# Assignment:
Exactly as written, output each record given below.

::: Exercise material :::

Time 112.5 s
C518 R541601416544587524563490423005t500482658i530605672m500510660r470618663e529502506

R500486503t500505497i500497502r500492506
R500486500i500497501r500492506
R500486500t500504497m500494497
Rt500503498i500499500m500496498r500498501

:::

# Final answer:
Time 112.5 s
C518 R541601416544587524563490423005t500482658i530605672m500510660r470618663e529502506

R500486503t500505497i500497502r500492506
R500486500i500497501r500492506
R500486500t500504497m500494497
Rt500503498i500499500m500496498r500498501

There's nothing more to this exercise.